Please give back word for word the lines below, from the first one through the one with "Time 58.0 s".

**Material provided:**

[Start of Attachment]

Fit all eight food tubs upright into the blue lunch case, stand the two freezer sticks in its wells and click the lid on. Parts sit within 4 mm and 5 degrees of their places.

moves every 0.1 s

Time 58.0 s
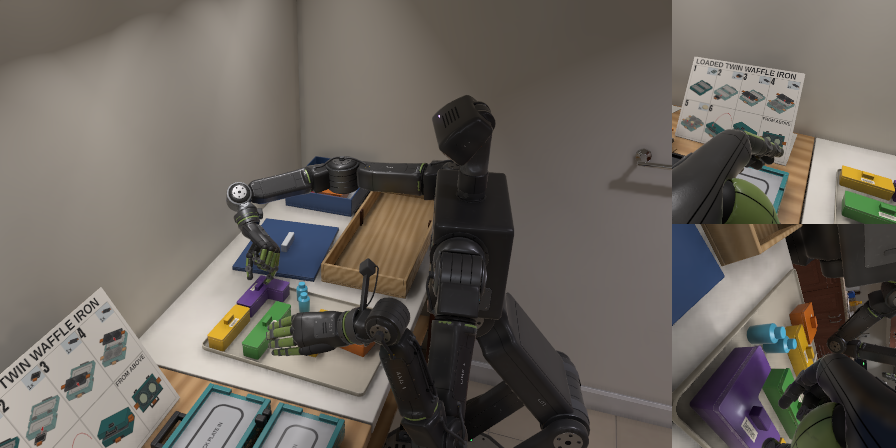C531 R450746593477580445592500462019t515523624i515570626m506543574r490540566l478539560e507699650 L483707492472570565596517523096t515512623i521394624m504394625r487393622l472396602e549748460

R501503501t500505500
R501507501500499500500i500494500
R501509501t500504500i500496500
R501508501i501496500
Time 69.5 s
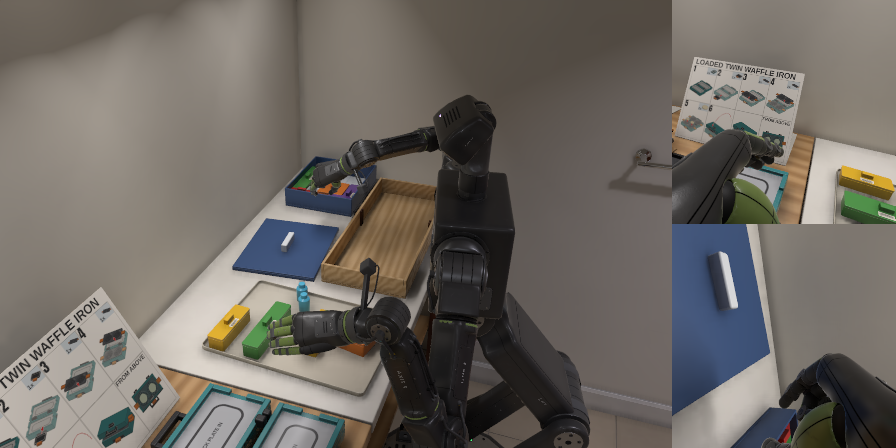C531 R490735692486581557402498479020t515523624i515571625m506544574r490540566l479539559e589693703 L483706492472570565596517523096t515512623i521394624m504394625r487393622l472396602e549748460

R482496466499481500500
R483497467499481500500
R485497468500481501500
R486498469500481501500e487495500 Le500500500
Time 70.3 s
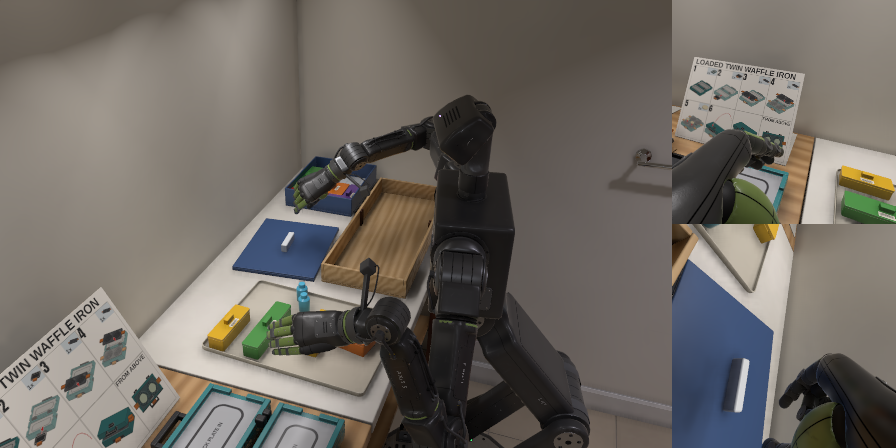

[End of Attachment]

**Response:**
Fit all eight food tubs upright into the blue lunch case, stand the two freezer sticks in its wells and click the lid on. Parts sit within 4 mm and 5 degrees of their places.

moves every 0.1 s

Time 58.0 s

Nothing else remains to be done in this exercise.